2.6.1 Comparative analysis by using single texture features

The proposed method is compared with GLCMTFV-ME,and its performance is verified by experiments based on Ottawa,Bern,Bangladesh,and Google Datasets.Figs.21(a) and 23(a) have a lot of missed information,and the texture difference image constructed by the GLCMTFV-ME from the 32-dimensional texture feature vector can not effectively detect the changed area.On the change detection of high resolution RS images,the changes information of target building can’t be effectively detected.The proposed method gives better results for the fine edge part and has less clutter,which can effectively detect the change area.

As can be seen from Table 4,the FN of GLCMTFV-ME method is 854 and the Kappa is 0.400 in Bern area,while the FN of the proposed method is 174 and the Kappa coefficient is 0.856 5.In Ottawa and Bangladesh,the Kappa of the proposed method are 0.893 0 and 0.922 9,while the Kappa of GLCMTFV-ME method is 0.766 and 0.594,respectively.

Therefore,the proposed method can detect the change region more effectively than the methods based on single texture feature vector,and can extract the change information better while resisting noise.

Table 4 The RS change detection index of three groups of comparative experiments

2.6.2 Comparative analysis by using single neighborhood features

The proposed method is compared with other methods by using single neighborhood features.Due to the NR-KI method is less resistant to noise and cannot effectively combat RS image noises,Figs.20(b) and 21(b) have more noise.Fig.23(b) has too many wrongly detected regions and cannot effectively separate the changing regions and non-changing regions.The detection result image of the proposed method has better performance for the fine edge parts and fewer stray points,which can effectively detect the changing regions.

It can be seen from Table 4,the FN of NR-KI method is 5 606 in Bangladesh,which is much higher than the FN of the proposed method.And the proposed method’s Kappa is 0.922 9.Therefore,the method only based on the single neighborhood features can’t suppress the background information better and has more noise.The proposed method combines the features of neighborhood and texture,so as to extract the change information better while resisting noise.

2.6.3 Comparative analysis with PCA feature extraction methods

Compared with the results of PCA feature extraction method,PCA feature extraction method can detect more information,but there is too much error detection information,as shown in Figs.20(c) and 21(c).From Fig.22(c),the PCA feature extraction method can detect most of the change region,but there are too many noise points.The detection result image of the proposed method has better detection results for the fine edge part and less noise points,and can effectively detect the change region.

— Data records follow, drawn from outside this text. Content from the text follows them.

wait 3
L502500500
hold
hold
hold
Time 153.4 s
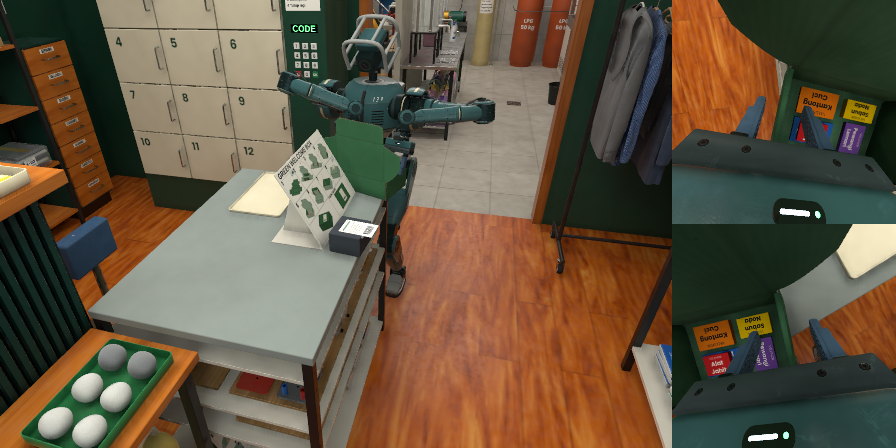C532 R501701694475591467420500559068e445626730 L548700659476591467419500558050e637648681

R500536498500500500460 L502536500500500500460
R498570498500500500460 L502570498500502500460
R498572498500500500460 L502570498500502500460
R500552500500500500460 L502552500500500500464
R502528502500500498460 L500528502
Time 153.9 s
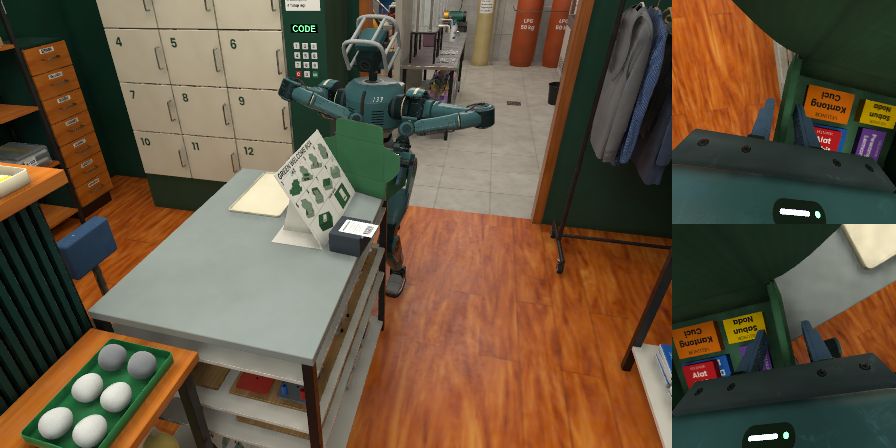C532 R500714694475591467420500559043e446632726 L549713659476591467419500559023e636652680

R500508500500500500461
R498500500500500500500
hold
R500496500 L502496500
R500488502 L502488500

It can be seen from Table 4 that the FP of PCA-Kmeans is 4 095 in the Ottawa region,while the FP of the proposed method is 944 and the Kappa is 0.893 0.In the Bern and Bangladesh regions,the Kappa for the proposed method is 0.856 5 and 0.922 9,respectively,while the Kappa for the PCA-Kmeans method is 0.646 and 0.871,respectively.

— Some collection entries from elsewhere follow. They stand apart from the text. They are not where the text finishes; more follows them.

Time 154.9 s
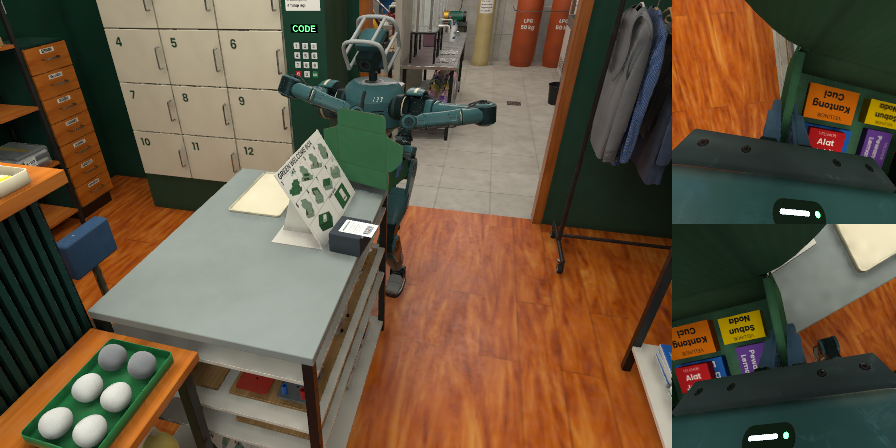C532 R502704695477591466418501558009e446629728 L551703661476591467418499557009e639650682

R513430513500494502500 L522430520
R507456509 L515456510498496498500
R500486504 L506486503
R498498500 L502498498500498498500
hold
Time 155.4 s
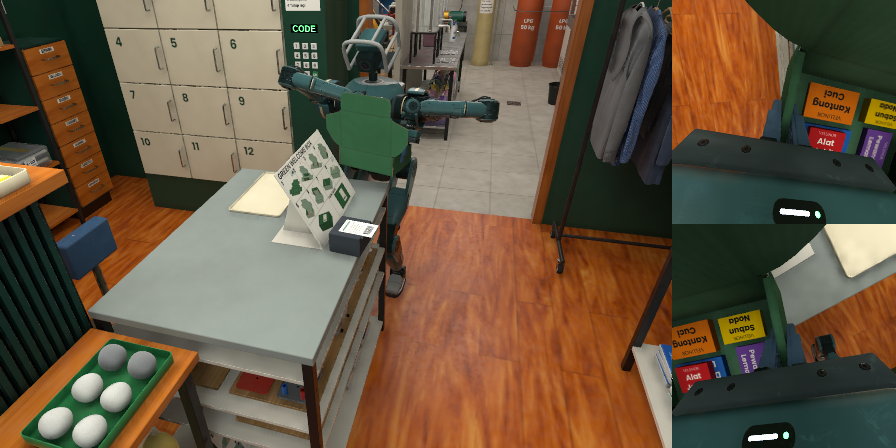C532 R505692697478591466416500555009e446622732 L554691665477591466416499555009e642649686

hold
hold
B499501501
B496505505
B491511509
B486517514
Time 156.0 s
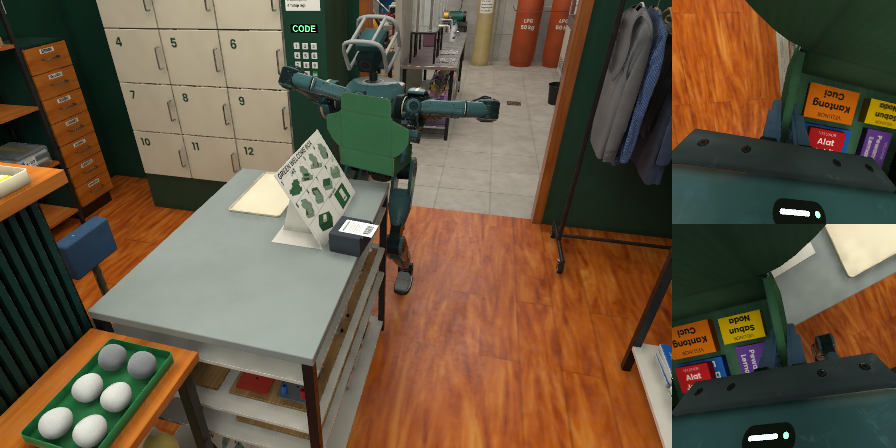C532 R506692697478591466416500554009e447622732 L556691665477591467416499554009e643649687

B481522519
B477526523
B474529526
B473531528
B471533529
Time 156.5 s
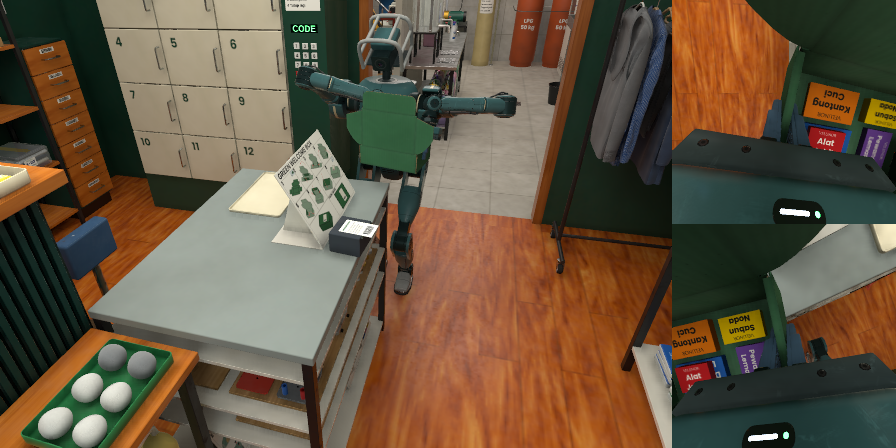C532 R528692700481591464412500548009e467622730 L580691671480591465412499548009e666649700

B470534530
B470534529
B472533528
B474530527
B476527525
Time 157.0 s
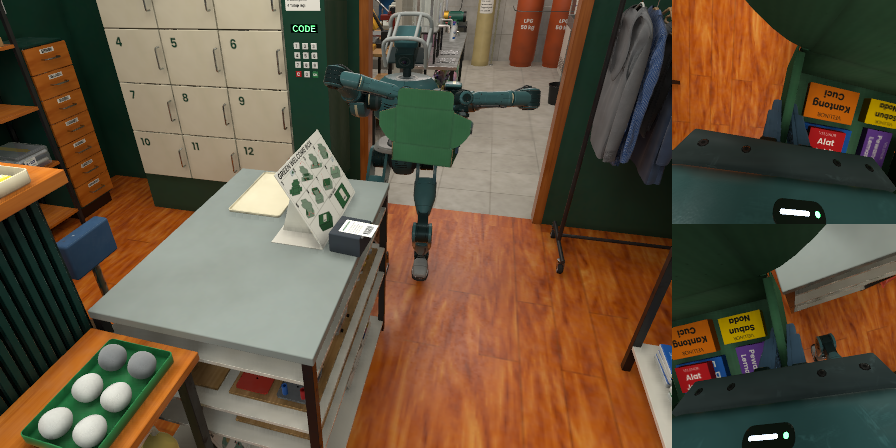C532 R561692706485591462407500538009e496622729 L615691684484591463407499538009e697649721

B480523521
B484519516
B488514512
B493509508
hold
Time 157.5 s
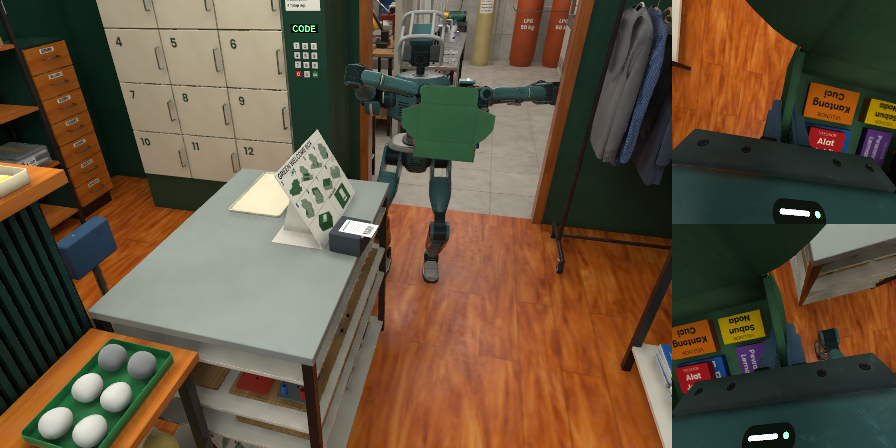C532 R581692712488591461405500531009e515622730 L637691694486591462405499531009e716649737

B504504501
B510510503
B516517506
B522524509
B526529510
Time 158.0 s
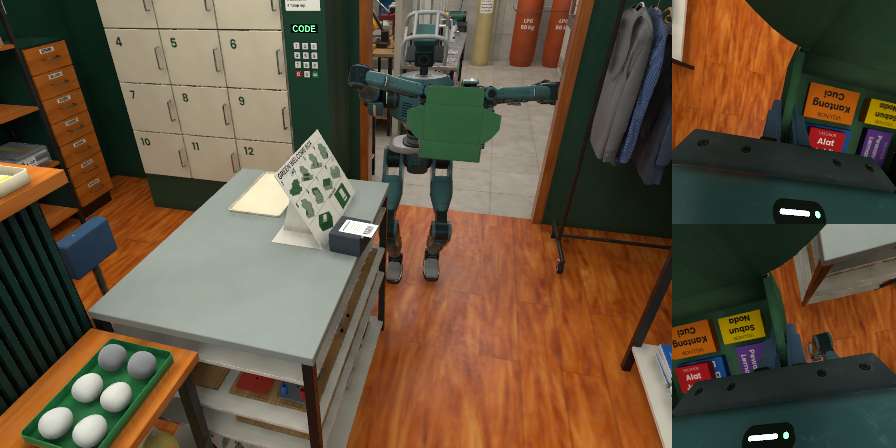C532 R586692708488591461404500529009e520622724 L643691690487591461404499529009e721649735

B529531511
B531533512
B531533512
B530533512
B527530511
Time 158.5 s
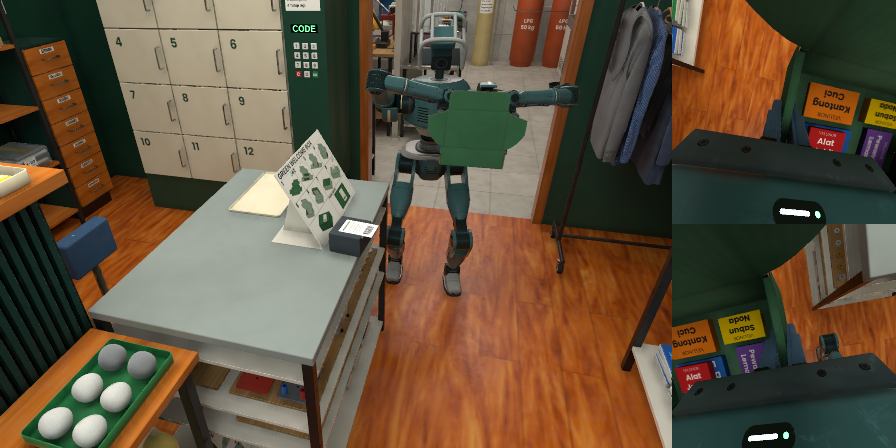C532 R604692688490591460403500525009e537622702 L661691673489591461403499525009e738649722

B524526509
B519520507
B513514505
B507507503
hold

The proposed method can reduce the OE and improve the change detection accuracy,therefore it is more effective than the method based on PCA extraction of differential image feature vectors.

3 Conclusions

In order to improve the accuracy of change detection methods,the PCA feature fusion principle and information theory are studied and applied to the field of RS images.And a new unsupervised change detection method is proposed for RS images by using PCA information entropy to fuse texture features and neighborhood feature,which can make full use of texture information and neighborhood information of images to find more information hidden in the datasets.Through different types of experiments on various datasets,the proposed method is compared and analyzed with other advanced methods.The experimental results demonstrate the proposed method obviously improves the accuracy of the algorithm and has better performance of change detection for RS images.In the future work,the influence of shape features will be considered for the change detection and the methods to improve the calculation speed of GLCM method also will be studied.